Muito além da Ideologia: o fenômeno da doutrinação na educação brasileira
Minha trajetória é atípica, por isso
devo mencioná-la para evitar certos lugares-comuns na interpretação da
caracterização que farei do problema, que é o da instrumentalização de
escola e universidade para finalidades políticas. Tal qual muitos outros
adolescentes de minha geração, pertenci a um senso comum que se pode
classificar como marxista. Bom, era ao menos marxista o suficiente para
eu ter presenteado uma namorada na época com um exemplar de bolso do
Manifesto do Partido Comunista e para que em minhas primeiras
participações como eleitor, tenha votado em figuraças da esquerda
carioca como Jandira, Carlos Minc, Chico Alencar, etc. Mas depois como
aluno de Ciências Sociais, as aulas do primeiro semestre já me
frustraram por permitirem a constatação de falhas na teoria de Marx.
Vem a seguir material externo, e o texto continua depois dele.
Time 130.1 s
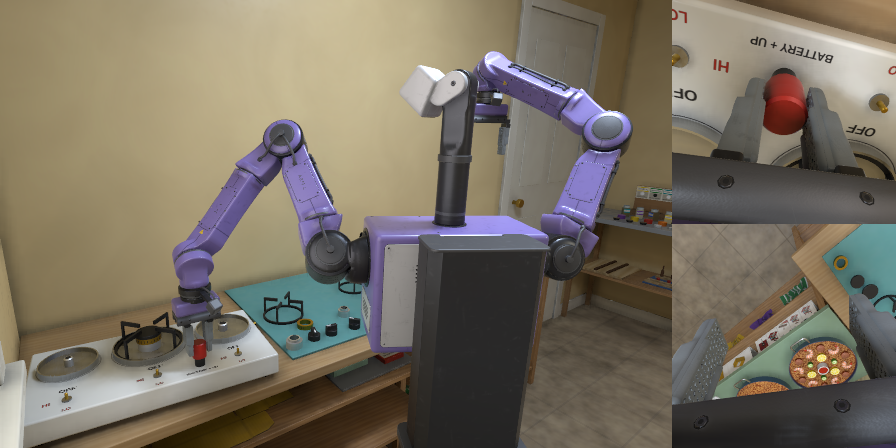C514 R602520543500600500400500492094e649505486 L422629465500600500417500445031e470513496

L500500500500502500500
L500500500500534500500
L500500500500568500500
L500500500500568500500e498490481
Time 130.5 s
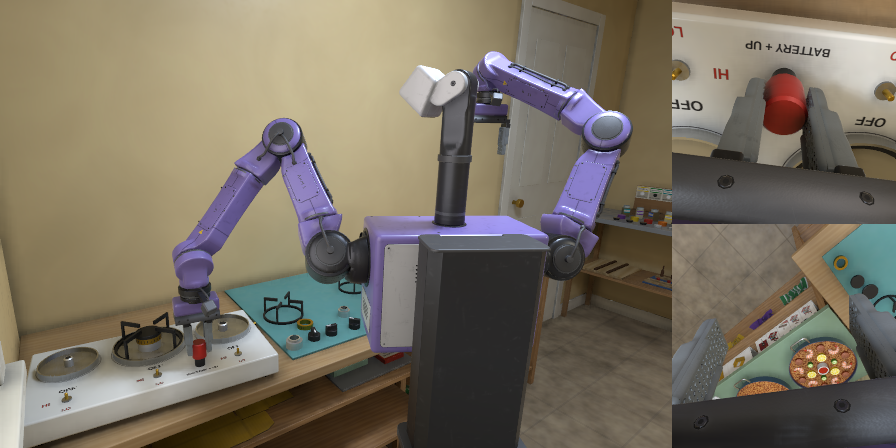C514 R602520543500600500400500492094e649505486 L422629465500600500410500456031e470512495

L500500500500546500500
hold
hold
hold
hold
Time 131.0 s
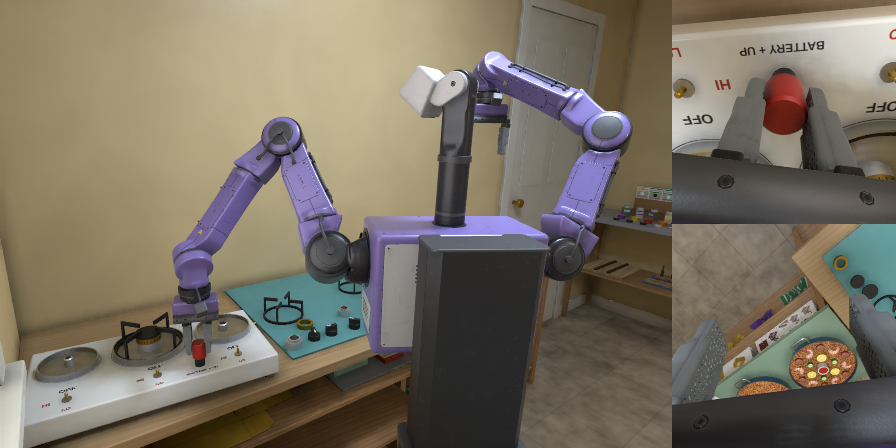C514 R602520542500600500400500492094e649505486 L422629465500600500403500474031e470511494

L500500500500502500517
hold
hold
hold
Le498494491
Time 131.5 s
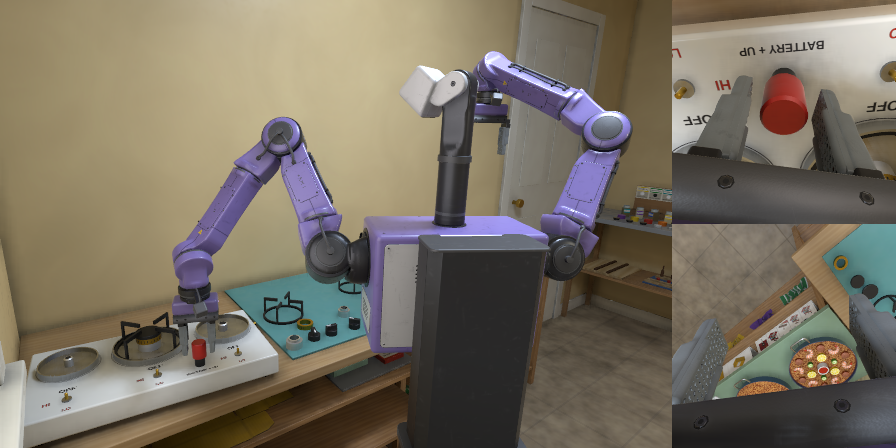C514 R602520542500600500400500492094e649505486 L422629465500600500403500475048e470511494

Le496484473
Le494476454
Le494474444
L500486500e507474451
Assim foi semestre após semestre do curso, primeiro na UERJ e em seguida
na Unicamp. Decisiva, contudo, foram as leituras d’A Ideologia Alemã
que me incomodaram pelo modo como se remete a filosofia, a religião, a
arte, a cultura em seu conjunto a uma base econômica que estabelece a
luta de classes numa sociedade.
Portanto, jamais poderia eu me opor ao
ensino e estudo de Marx e autores da tradição marxista, pois me
diferenciei filosoficamente de tal corrente pela via da leitura dela
mesma sem qualquer influência “de direita”. Mas quando se fala de
doutrinação, não se faz referência à erudição, ao senso crítico ou a
altos debates, mas à negação e até proibição disso tudo como experiência
em sala de aula. De fato, a doutrinação é apenas o elemento mais
exposto encontrado entre causas e efeitos que remetem ao sistema
educacional por completo e seus tão vergonhosos resultados. Não estamos
falando de aulas de Chico de Oliveira, Carlos Nelson Coutinho, Ernesto
Laclau ou qualquer outro grande intelectual marxista, mas de professores
pessimamente formados em pedagogia e licenciaturas várias, que mal
sabem decorar as palavras de ordem da propaganda eleitoral do PT, que
atuam como doutrinadores. É disso, e não menos, que se trata. O
analfabetismo funcional parece até lucro onde se tem motivos para
esperar apenas analfabetismo puro e simples.
Ao invés de se posicionar diante do
grave problema, inimigos do projeto Escola Sem Partido parecem preferir a
fuga para ideais abstratos, não por acaso os mesmos que impõem aqueles
rumos que nos trouxeram ao fundo do poço. O aluno ideal debate
livremente com o professor ideal, que jamais abusa de
sua autoridade para proselitismo partidário nem pune alunos refratários à
sua pregação, já que idealmente não são hierarquicamente desiguais. As
denúncias e gravações divulgadas que são legião, provam não apenas que
aquele ideal está longe de ser atingido mas que ele falsifica o que
estudantes efetivamente sofrem todos os dias no país. Além disso, é
famosa a coleção de conteúdos pitorescos, até bizarros, de tentativa de
manipulação da opinião política em livros didáticos que ofendem alunos
inteligentes, e a muitas famílias deixam escandalizadas.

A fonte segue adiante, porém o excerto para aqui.